我添加了一个隐含的,:. 您xup[i]正在索引第一个维度。但这只是大小 1。在创建时,它是大的第二维。 xup[0,i]是正确的索引。
Why is xup2d with the (1,120) shape? Why not the same shape as x(which I assume is (120,))? xup = np.zeros(len_x).
为什么xup2d 是 (1,120) 形状?为什么形状不一样x(我假设是 (120,))? xup = np.zeros(len_x).

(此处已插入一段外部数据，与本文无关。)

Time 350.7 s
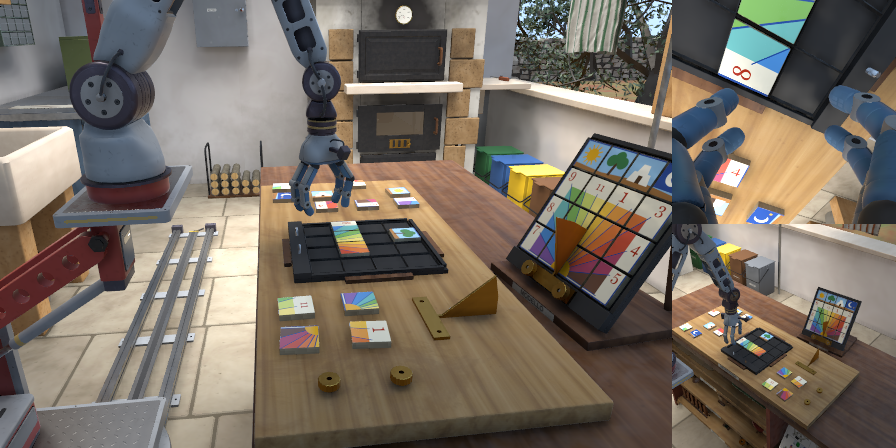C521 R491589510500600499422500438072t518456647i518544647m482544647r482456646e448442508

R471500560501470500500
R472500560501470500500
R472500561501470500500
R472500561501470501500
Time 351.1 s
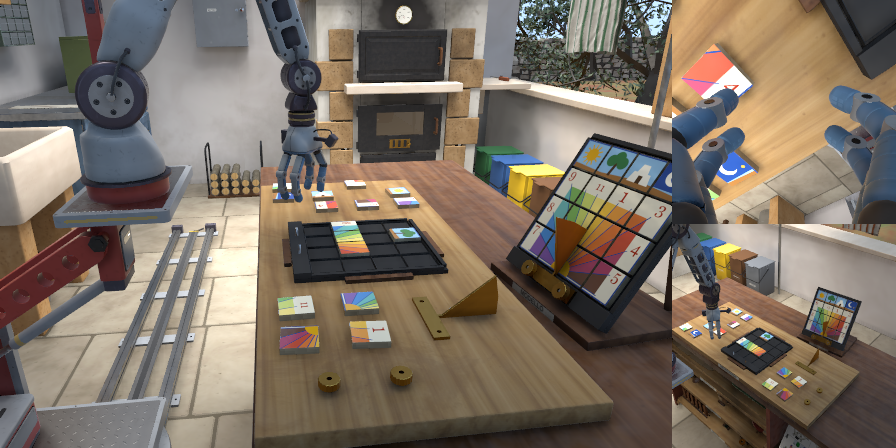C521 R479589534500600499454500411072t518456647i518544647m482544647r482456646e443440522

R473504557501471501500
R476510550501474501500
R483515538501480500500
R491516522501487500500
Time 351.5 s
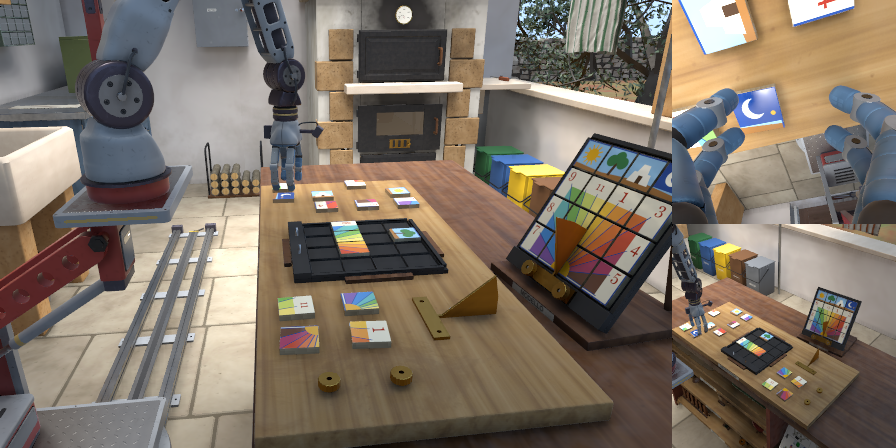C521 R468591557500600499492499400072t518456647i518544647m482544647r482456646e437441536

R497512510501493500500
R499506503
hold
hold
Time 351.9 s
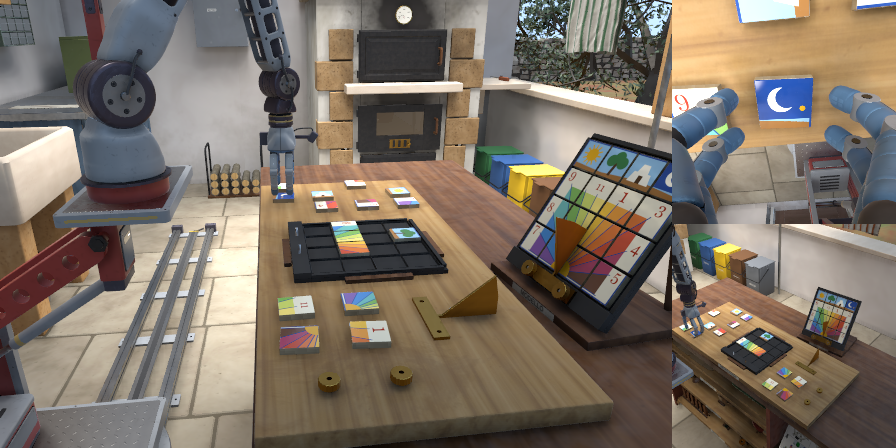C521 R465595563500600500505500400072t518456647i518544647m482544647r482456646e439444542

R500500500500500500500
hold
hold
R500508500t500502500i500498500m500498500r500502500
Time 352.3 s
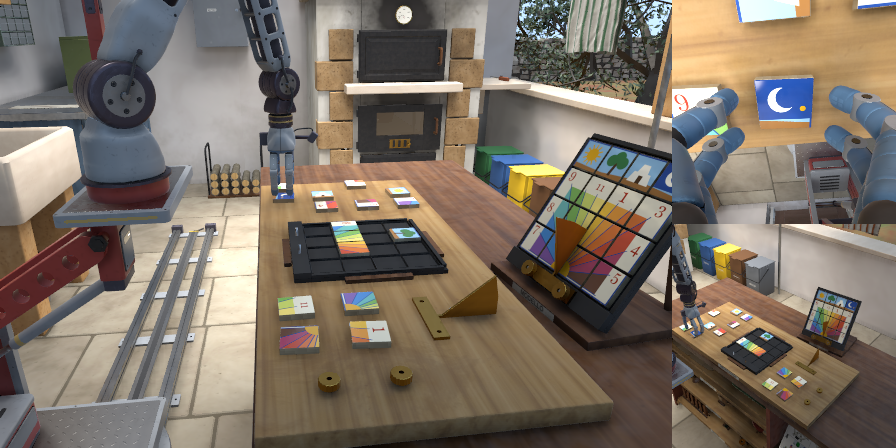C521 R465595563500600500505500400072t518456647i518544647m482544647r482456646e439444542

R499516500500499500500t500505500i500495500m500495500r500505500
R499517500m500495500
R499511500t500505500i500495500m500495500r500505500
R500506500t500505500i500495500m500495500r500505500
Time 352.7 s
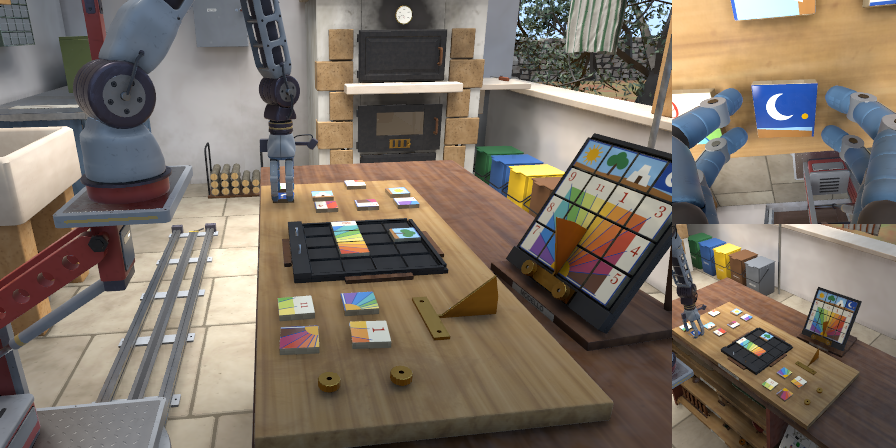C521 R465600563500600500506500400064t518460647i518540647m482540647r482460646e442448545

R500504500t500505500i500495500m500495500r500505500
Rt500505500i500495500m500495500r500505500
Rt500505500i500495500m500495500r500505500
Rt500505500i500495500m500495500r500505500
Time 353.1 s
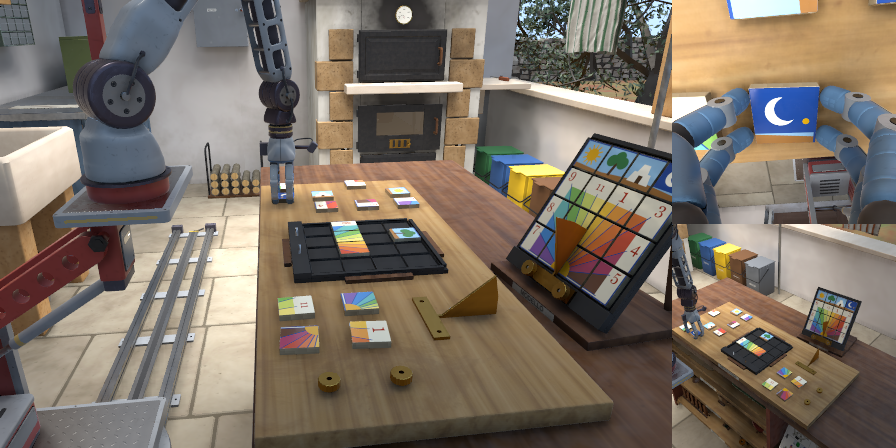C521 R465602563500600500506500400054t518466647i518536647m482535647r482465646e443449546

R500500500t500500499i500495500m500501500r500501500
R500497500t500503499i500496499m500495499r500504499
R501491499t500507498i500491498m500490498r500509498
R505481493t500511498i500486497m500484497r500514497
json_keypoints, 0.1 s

Better yet use a proper numpyarray calculation:
更好的是使用适当的numpy数组计算:
xup = (x-mean)**2
However this xuphas the shape (100,), the same as x.
然而,它xup的形状为 (100,),与x.
You are already using np.mean(x)which operates on the whole of x. Operators like -and **do so as well.
您已经在使用np.mean(x)which 对整个x. 运营商喜欢-和**这样做很好。
(Earlier I'd suggested using np.zeros_like(x), but then realized that it would create an integer array like x. Assigning float values from the calculation to that would give problems. When doing an assign and fill loop you need to pay attention to both the shape and dtype of target array.)
(此前我已经使用建议np.zeros_like(x),但后来意识到,这将创建一个整数数组一样x。从计算分配浮点值,这将产生问题。如果做一个分配和填充循环中,您需要注意的形状和两个D型目标数组。)